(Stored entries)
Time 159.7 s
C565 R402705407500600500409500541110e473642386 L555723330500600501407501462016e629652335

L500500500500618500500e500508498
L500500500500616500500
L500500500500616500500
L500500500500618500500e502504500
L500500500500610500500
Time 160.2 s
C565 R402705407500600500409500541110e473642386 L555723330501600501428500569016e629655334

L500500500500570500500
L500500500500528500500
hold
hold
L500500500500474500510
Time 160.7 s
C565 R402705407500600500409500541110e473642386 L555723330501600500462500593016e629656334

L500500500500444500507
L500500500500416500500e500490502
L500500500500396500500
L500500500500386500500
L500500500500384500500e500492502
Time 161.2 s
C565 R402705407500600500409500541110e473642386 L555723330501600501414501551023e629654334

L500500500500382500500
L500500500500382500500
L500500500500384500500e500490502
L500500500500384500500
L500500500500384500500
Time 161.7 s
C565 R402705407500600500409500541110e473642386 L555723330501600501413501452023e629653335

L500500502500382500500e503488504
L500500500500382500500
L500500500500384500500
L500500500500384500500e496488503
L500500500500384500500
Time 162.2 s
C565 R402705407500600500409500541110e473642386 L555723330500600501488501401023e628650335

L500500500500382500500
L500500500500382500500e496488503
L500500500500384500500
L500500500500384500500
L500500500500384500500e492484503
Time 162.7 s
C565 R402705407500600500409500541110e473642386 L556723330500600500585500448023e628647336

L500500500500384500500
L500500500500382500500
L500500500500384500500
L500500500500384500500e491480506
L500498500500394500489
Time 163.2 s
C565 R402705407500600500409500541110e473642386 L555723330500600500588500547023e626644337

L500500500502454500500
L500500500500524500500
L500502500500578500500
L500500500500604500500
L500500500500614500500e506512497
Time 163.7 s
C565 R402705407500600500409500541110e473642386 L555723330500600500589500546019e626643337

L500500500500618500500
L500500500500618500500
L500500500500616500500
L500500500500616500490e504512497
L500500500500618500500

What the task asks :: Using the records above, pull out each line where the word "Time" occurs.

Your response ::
Time 159.7 s
Time 160.2 s
Time 160.7 s
Time 161.2 s
Time 161.7 s
Time 162.2 s
Time 162.7 s
Time 163.2 s
Time 163.7 s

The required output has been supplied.